Acho que pela primeira vez em toda a noite, Bruno se deixa levar pela risada. Pelo menos não ia dormir emburrado. Os bocejos já tinham nos dominado, só precisávamos urgentemente se jogar na cama. Ainda assim, desperto de volta quando Bruno me deixa com uma pulga atrás da orelha por causa de um comentário.

– E o que Flávia disse a respeito depois?

– Ela gostou do cara. Também, né? Quem não iria gostar?

– Aquele seu amigo, Vinícius, por exemplo.

– O que você quer dizer com isso?

– Eu? Nada.

– Hum.



~;~



Finalmente chego em casa depois de mais uma jornada na faculdade.
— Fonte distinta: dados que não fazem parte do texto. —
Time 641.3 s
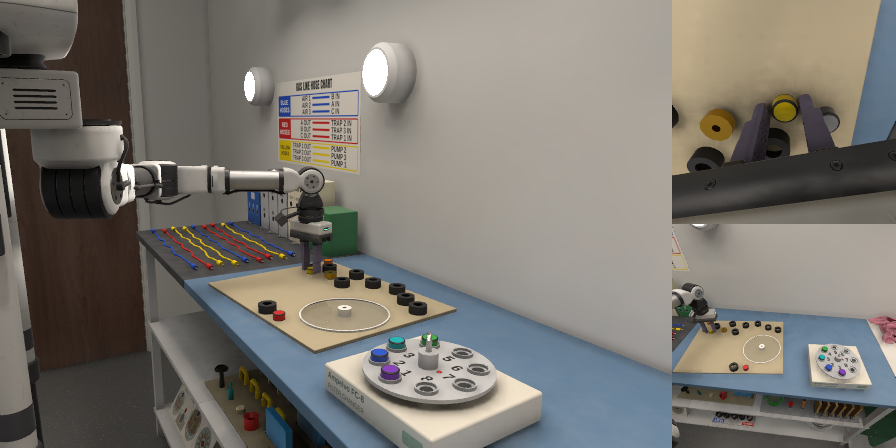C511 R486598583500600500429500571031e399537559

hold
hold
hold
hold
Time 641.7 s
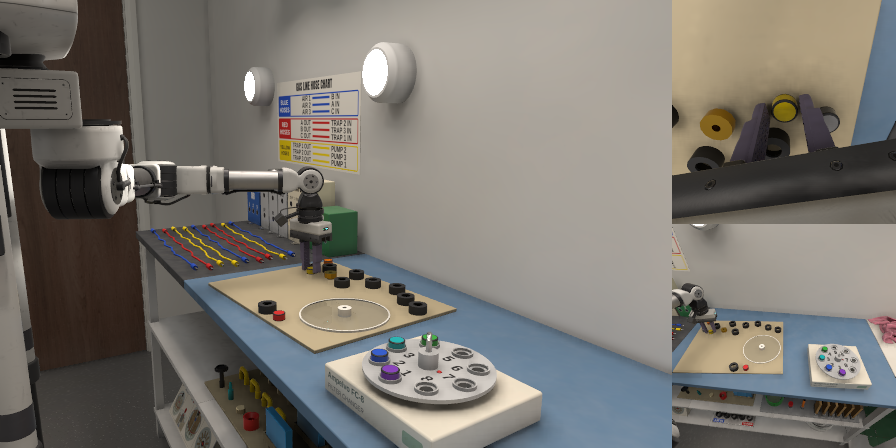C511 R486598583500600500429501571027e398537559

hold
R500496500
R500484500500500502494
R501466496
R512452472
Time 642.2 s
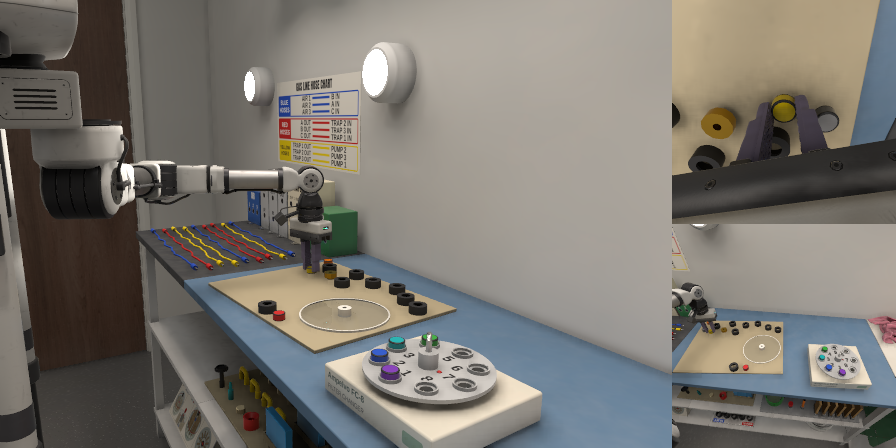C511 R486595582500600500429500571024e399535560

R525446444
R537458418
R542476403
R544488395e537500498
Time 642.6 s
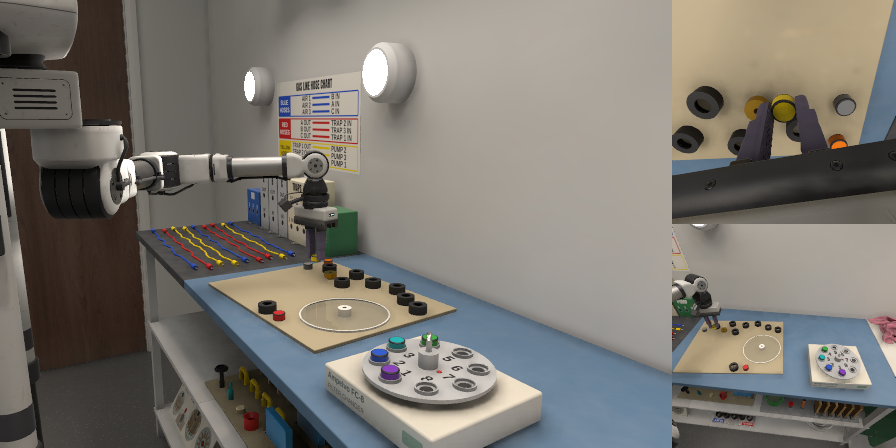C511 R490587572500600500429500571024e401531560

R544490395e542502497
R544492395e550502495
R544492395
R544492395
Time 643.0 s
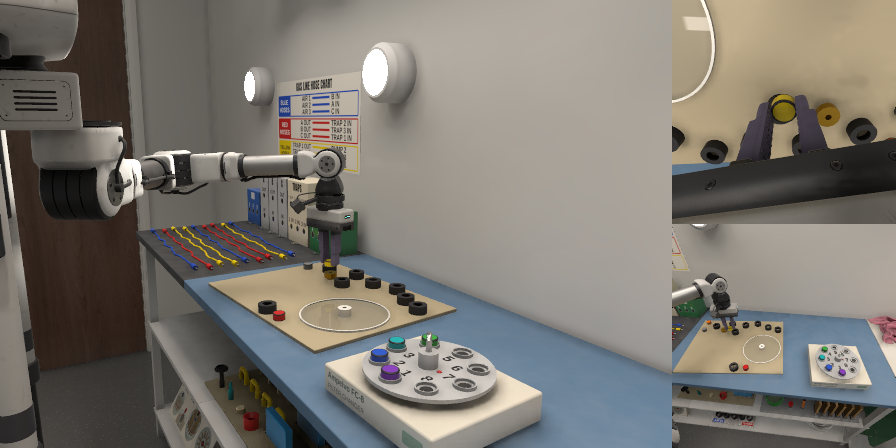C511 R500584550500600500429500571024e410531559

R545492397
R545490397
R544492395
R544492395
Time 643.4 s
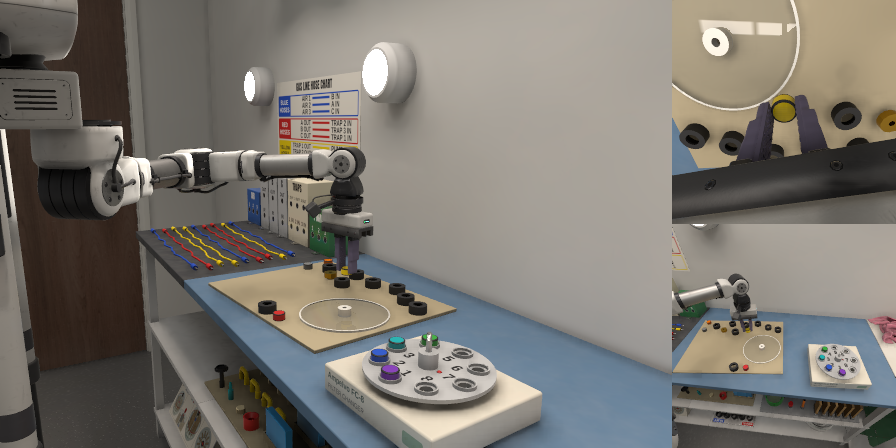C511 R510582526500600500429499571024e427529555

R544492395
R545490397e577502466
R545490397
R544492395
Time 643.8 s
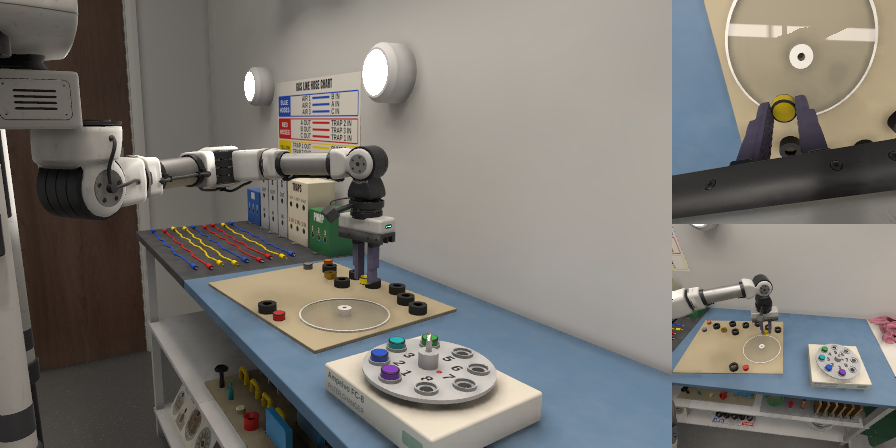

O cheirinho do almoço atravessa minhas narinas desde a hora que piso em casa. Me sentia sendo levada por ele como nos desenhos animados, flutuando de fome. Hoje trabalhamos bastante para deixar quase tudo no ponto pra segunda-feira, estava mais disposta quando acordei cedo essa manhã. Ainda bem que no dia eu só trabalharei com as palestras, no horário da noite. Só não na segunda, porque ainda tem que preparar algumas coisas antes de tudo começar, como as salas, o atendimento, o auditório, os suprimentos e outras coisas lá. Bruno agradeceu tanto por isso, que acho que Djane ficou sem graça. Ela me convidou pra almoçar na sua casa, mas eu queria vir na minha mesmo descansar um pouquinho.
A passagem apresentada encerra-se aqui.